Science of Music
音乐的学问
Jonathon Keats 乔纳森·基茨
Some 40,000 years ago, a slender bone flute was abandoned in a Central European cave. Carved with five finger holes and a tapered mouthpiece, the instrument dates from around the dawn of human settlement on the continent.
Humans have been making music for a very long time.
Even that flute is probably a recent example of our musical development. Its sophisticated design suggests knowledge of acoustics, likely drawing on long-standing musical customs. But earlier practices are elusive because the first music was most certainly made with the body and voice, dying with its creators. Charles Darwin considered our musical behaviors to be “amongst the most mysterious.” At least in terms of origins, his words still resonate.
One way of exploring musicality before Stone Age flautists crashed Europe is to study hominid anatomy. Fossils show our australopithecine ancestors had vocal structures akin to gorillas, which lack the ability to carry a tune. But Homo heidelbergensis, likely our last common ancestor with Neanderthals, had vocal physiology very similar to modern humans. Given that H. heidelbergensis evolved at least 500,000 years ago, music may have a 500-millennium history.
Of course, the capacity to make music is not proof that music was actually created. And it certainly doesn’t answer the question of why. Was music important enough to drive evolution — offering selective advantages to the most musical? Or was it just an accessory to other developments, like language?

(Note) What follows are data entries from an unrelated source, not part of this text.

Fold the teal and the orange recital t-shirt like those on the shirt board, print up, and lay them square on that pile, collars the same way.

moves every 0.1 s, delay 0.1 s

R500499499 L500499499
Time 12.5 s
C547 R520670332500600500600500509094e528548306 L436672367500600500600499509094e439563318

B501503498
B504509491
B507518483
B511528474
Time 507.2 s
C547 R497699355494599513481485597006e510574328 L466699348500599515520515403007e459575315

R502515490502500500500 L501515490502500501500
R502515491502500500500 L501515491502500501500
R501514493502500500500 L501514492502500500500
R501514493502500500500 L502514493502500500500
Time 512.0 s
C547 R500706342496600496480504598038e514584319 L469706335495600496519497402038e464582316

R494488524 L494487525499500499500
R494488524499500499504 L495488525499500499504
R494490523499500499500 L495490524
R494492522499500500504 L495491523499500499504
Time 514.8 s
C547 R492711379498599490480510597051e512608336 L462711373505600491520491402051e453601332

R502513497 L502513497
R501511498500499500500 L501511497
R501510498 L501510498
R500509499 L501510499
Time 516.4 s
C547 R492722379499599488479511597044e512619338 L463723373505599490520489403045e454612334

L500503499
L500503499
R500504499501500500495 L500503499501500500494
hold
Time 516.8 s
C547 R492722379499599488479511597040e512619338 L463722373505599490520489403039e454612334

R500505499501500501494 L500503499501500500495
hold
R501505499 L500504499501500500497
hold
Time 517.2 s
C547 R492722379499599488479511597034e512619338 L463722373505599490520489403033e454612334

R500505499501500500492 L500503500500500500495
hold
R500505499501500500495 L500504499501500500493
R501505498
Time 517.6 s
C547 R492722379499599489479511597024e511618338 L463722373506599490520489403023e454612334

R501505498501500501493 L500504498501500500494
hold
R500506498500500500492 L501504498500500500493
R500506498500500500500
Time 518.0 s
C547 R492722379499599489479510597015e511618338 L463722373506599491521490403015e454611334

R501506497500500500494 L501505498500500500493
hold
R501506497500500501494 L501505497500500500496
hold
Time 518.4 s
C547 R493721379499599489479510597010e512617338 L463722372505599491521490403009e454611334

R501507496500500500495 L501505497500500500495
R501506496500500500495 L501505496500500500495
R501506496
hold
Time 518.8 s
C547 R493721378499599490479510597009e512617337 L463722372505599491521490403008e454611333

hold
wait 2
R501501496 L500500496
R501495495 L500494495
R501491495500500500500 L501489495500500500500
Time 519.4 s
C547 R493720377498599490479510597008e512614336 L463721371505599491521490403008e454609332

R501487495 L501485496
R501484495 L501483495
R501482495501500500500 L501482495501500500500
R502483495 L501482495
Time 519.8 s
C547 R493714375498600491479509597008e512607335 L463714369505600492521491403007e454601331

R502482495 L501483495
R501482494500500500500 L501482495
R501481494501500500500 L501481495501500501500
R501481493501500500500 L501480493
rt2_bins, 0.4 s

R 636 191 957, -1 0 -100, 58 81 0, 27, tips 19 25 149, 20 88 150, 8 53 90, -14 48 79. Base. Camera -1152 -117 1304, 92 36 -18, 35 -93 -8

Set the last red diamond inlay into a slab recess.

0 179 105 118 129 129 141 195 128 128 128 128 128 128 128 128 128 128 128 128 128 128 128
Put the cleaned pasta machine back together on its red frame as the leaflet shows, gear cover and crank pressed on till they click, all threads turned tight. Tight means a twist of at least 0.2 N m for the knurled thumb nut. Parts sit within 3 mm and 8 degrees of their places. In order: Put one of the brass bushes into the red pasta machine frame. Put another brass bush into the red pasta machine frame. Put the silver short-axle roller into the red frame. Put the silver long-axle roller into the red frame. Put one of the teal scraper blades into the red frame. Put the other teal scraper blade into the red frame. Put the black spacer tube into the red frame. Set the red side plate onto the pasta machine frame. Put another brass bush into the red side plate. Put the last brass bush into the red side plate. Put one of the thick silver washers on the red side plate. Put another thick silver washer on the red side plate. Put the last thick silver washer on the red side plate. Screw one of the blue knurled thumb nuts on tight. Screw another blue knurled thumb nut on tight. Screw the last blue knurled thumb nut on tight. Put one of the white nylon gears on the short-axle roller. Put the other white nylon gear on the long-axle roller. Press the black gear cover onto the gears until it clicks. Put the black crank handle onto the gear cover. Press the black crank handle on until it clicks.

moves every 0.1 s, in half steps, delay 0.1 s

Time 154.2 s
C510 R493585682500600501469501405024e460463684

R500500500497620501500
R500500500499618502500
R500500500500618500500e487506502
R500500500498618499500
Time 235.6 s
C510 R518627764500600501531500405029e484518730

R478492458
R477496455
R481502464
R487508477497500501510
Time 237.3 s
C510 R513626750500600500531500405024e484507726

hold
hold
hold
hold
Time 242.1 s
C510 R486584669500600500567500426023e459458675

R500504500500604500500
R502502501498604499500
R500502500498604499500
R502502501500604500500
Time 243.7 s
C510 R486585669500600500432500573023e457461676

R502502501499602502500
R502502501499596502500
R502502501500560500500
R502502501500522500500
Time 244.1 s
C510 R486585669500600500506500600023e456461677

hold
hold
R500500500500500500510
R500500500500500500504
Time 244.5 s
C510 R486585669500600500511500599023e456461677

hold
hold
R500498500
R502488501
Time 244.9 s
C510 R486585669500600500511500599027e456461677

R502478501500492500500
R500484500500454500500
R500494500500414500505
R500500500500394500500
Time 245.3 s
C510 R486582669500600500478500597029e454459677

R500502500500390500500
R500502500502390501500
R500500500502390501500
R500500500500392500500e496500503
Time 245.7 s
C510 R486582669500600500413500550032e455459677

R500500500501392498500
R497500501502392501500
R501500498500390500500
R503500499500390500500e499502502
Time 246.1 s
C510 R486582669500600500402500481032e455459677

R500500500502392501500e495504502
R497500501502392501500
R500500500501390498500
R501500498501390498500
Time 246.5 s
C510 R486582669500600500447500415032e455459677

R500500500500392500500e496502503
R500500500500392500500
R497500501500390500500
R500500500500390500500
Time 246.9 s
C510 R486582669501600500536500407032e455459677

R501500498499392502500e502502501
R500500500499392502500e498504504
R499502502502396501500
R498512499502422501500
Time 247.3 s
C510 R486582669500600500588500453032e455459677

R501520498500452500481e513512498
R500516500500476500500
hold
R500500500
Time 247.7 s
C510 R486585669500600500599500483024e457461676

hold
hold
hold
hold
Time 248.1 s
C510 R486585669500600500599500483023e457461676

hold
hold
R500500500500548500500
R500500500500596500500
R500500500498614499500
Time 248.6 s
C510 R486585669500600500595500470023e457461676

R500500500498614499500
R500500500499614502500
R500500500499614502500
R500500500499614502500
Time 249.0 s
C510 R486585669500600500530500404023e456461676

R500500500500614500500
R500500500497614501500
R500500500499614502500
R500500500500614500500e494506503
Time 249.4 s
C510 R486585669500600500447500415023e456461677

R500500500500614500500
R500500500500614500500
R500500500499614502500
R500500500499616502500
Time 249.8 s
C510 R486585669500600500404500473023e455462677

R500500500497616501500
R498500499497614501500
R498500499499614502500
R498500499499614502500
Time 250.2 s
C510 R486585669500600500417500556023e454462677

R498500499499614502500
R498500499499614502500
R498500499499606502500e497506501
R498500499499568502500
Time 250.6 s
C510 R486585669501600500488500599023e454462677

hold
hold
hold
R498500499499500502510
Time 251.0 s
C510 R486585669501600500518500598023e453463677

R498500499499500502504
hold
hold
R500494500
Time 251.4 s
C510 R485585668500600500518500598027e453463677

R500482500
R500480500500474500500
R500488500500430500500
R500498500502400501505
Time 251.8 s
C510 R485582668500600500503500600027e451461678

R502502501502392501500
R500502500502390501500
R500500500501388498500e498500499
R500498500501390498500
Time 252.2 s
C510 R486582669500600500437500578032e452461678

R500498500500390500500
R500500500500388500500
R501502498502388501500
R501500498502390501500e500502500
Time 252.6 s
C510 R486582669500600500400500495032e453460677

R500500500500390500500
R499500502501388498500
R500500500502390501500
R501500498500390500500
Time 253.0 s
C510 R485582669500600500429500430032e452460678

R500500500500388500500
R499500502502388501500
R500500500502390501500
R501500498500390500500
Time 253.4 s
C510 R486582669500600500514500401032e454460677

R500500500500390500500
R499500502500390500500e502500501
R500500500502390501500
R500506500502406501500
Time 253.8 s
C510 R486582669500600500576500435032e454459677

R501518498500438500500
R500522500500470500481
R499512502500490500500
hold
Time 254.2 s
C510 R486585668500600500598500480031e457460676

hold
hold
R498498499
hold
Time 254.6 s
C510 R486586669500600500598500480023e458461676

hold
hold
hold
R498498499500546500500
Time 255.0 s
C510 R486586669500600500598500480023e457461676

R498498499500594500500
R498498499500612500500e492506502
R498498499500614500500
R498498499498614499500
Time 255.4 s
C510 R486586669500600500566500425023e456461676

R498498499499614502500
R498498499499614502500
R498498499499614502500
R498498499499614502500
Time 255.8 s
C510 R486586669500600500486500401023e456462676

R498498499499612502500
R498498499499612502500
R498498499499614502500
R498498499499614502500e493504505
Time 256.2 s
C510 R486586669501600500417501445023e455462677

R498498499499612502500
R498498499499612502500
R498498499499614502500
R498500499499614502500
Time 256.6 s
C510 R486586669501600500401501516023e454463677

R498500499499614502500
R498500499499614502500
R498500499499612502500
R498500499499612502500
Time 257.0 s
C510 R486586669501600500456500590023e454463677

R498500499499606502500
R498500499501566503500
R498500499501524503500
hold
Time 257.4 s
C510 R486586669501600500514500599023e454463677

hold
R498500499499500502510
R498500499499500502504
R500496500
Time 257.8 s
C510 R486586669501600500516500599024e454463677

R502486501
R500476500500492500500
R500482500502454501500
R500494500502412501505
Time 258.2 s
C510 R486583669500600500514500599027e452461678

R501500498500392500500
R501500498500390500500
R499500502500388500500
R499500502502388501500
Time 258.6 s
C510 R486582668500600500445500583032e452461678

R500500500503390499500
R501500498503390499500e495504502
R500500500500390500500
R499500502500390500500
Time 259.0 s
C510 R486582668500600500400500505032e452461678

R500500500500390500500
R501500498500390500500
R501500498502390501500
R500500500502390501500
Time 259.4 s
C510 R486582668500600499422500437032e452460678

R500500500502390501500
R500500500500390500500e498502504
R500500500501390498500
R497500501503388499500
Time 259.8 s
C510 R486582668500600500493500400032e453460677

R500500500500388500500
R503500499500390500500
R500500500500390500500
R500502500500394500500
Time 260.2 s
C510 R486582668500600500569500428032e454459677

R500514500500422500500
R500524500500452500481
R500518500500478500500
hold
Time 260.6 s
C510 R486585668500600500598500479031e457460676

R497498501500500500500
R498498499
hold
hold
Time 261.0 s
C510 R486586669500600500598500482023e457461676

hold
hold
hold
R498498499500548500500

At one extreme, Harvard University cognitive psychologist Steven Pinker has dismissed music as “auditory cheesecake.” As counterpoint, Oxford University evolutionary psychologist Robin Dunbar has suggested that among primates, singing may have been as important as grooming in fostering social cohesion. Potentially even more efficient than picking lice, this “grooming at a distance” may have facilitated the harmonization of large hominin groups.
Music certainly helps reinforce present-day cliques, especially the auditory cheesecake that dominates teens’ playlists. Taylor Swift may be the pinnacle of human evolution. Just don’t try to convince Steven Pinker.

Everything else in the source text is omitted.